Load Data Lake files into Azure Synapse Analytics Using Azure Data Factory


By:   |   Updated: 2020-03-09   |   Comments   |   Related: More > Azure

Problem

In my previous article, Azure Data Factory Pipeline to fully Load all SQL Server Objects to ADLS Gen2, I demonstrated how to create a dynamic, parameterized, and meta-data driven process to fully load data from a On-Premises SQL Servers to Azure Data Lake Storage Gen2. Next, I am interested in fully loading the parquet snappy compressed data files from ADLS gen2 into Azure Synapse DW. One of my previous articles discusses the COPY INTO statement syntax and how it can be used to load data into Synapse DW.

What other options are available for loading data into Azure Synapse DW from Azure Data Lake Storage Gen2 using Azure Data Factory?

Solution

Azure Data Factory's Copy activity as a sink allows for three different copy methods for loading data into Azure Synapse Analytics. In this article, I will explore the three methods: Polybase, Copy Command(preview) and Bulk insert using a dynamic pipeline parameterized process that I have outlined in my previous article.

Pre-requisites

Read and implement the steps outlined in my three previous articles:

  1. Azure Data Factory Pipeline to fully Load all SQL Server Objects to ADLS Gen2
  2. Logging Azure Data Factory Pipeline Audit Data
  3. COPY INTO Azure Synapse Analytics from Azure Data Lake Store gen2

Create the Datasets

As a starting point, I will need to create a source dataset for my ADLS2 Snappy Parquet files and a sink dataset for Azure Synapse DW.
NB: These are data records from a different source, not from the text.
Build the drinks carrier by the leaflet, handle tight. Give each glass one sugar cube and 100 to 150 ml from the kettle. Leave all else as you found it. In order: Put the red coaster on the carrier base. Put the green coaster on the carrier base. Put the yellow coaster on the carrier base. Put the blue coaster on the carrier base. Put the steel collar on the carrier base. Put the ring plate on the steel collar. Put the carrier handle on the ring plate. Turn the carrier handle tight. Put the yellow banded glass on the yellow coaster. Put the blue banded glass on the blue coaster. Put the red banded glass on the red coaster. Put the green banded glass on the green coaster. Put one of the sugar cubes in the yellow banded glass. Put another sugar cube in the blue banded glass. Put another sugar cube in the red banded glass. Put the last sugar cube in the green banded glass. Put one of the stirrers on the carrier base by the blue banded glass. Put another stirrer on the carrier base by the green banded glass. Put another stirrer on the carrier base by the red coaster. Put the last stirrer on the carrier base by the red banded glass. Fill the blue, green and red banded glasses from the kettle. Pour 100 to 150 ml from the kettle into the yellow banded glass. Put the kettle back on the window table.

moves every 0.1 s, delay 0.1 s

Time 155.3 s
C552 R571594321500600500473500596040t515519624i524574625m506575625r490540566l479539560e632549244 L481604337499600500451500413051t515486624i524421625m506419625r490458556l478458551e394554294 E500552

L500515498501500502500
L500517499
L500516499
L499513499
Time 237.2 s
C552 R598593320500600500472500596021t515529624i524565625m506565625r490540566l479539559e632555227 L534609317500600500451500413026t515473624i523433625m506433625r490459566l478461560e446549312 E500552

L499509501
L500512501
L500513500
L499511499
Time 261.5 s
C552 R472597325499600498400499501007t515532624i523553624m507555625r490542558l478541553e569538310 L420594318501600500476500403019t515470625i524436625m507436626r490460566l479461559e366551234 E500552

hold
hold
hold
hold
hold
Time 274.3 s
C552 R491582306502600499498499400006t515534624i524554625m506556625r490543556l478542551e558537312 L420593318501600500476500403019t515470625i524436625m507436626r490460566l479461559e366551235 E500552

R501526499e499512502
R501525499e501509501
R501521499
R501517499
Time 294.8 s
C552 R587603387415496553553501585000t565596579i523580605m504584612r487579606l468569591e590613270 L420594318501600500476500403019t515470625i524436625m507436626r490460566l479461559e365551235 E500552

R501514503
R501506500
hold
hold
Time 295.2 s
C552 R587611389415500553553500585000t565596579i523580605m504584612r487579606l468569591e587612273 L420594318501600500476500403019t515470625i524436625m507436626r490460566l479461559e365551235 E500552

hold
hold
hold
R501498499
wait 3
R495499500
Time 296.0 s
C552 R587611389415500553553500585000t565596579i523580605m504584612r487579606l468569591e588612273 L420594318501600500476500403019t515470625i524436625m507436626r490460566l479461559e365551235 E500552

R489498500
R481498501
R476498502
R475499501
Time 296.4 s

DS_ADLS2_PARQUET_SNAPPY_AZVM_SYNAPSE

I'll start by creating my source ADLS2 Dataset with parameterized paths. Note that I have pipeline_date in the source field. This column is driven by the pipeline_date field in the pipeline_parameter table that I created in my previous article Azure Data Factory Pipeline to fully Load all SQL Server Objects to ADLS Gen2 and then populated in my next article, Logging Azure Data Factory Pipeline Audit Data. Basically, this pipeline_date column contains the max folder date, which is valuable in this process since there may be multiple folders and we want to be able to load the latest modified folder.

DS_ADLS2_PARQUET_SNAPPY_AZVM_SYNAPSE1 Connection config

I'll also add the parameters that I'll need as follows:

DS_ADLS2_PARQUET_SNAPPY_AZVM_SYNAPSE2 parameter config

The linked service details are below. Azure Key Vault is being used to store the credential secrets. This will be relevant in the later sections when we begin to run the pipelines and notice any authentication errors.

DS_ADLS2_PARQUET_SNAPPY_AZVM_SYNAPSE3 Linked Service config

DS_ADLS2_PARQUET_SNAPPY_AZVM_MI_SYNAPSE

The difference with this dataset compared to the last one is that this linked service connection does not use Azure Key Vault. I'll use this to test and switch between the Key Vault connection and non-Key Vault connection when I notice errors later.

DS_ADLS2_PARQUET_SNAPPY_AZVM_MI_SYNAPSE1 Connection Config

Similar to the previous dataset, add the parameters here:

DS_ADLS2_PARQUET_SNAPPY_AZVM_MI_SYNAPSE2 Parameters Config

The linked service details are below. Azure Key Vault is not being used here. Again, this will be relevant in the later sections when we begin to run the pipelines and notice any authentication errors.

DS_ADLS2_PARQUET_SNAPPY_AZVM_MI_SYNAPSE3 Linked Service Config

DS_ASQLDW

The sink connection will be to my Azure Synapse DW. I am using parameters to specify my schema and table name. This is a good feature when we need the for each loop to create multiple tables using the same sink dataset.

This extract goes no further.